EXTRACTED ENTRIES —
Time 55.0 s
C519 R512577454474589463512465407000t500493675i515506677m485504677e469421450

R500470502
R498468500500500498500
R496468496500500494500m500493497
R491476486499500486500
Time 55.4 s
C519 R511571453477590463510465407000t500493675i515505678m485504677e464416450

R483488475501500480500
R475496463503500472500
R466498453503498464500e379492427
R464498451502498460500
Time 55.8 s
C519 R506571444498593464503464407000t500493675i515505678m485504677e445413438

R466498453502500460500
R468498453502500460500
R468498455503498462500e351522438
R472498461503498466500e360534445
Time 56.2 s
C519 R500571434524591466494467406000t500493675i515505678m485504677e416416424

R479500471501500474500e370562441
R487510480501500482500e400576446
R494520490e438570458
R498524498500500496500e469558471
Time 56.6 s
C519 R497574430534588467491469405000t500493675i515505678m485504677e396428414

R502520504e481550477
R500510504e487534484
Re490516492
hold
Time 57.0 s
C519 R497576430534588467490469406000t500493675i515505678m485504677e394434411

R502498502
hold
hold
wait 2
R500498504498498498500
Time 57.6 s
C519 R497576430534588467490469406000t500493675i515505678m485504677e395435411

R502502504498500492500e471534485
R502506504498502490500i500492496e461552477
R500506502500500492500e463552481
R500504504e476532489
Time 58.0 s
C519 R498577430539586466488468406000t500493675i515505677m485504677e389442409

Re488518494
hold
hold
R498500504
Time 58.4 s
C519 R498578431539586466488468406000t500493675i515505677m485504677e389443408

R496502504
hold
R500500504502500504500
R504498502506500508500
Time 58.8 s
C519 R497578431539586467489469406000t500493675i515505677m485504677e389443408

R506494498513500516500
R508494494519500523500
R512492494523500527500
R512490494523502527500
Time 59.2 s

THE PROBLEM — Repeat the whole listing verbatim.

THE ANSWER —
Time 55.0 s
C519 R512577454474589463512465407000t500493675i515506677m485504677e469421450

R500470502
R498468500500500498500
R496468496500500494500m500493497
R491476486499500486500
Time 55.4 s
C519 R511571453477590463510465407000t500493675i515505678m485504677e464416450

R483488475501500480500
R475496463503500472500
R466498453503498464500e379492427
R464498451502498460500
Time 55.8 s
C519 R506571444498593464503464407000t500493675i515505678m485504677e445413438

R466498453502500460500
R468498453502500460500
R468498455503498462500e351522438
R472498461503498466500e360534445
Time 56.2 s
C519 R500571434524591466494467406000t500493675i515505678m485504677e416416424

R479500471501500474500e370562441
R487510480501500482500e400576446
R494520490e438570458
R498524498500500496500e469558471
Time 56.6 s
C519 R497574430534588467491469405000t500493675i515505678m485504677e396428414

R502520504e481550477
R500510504e487534484
Re490516492
hold
Time 57.0 s
C519 R497576430534588467490469406000t500493675i515505678m485504677e394434411

R502498502
hold
hold
wait 2
R500498504498498498500
Time 57.6 s
C519 R497576430534588467490469406000t500493675i515505678m485504677e395435411

R502502504498500492500e471534485
R502506504498502490500i500492496e461552477
R500506502500500492500e463552481
R500504504e476532489
Time 58.0 s
C519 R498577430539586466488468406000t500493675i515505677m485504677e389442409

Re488518494
hold
hold
R498500504
Time 58.4 s
C519 R498578431539586466488468406000t500493675i515505677m485504677e389443408

R496502504
hold
R500500504502500504500
R504498502506500508500
Time 58.8 s
C519 R497578431539586467489469406000t500493675i515505677m485504677e389443408

R506494498513500516500
R508494494519500523500
R512492494523500527500
R512490494523502527500
Time 59.2 s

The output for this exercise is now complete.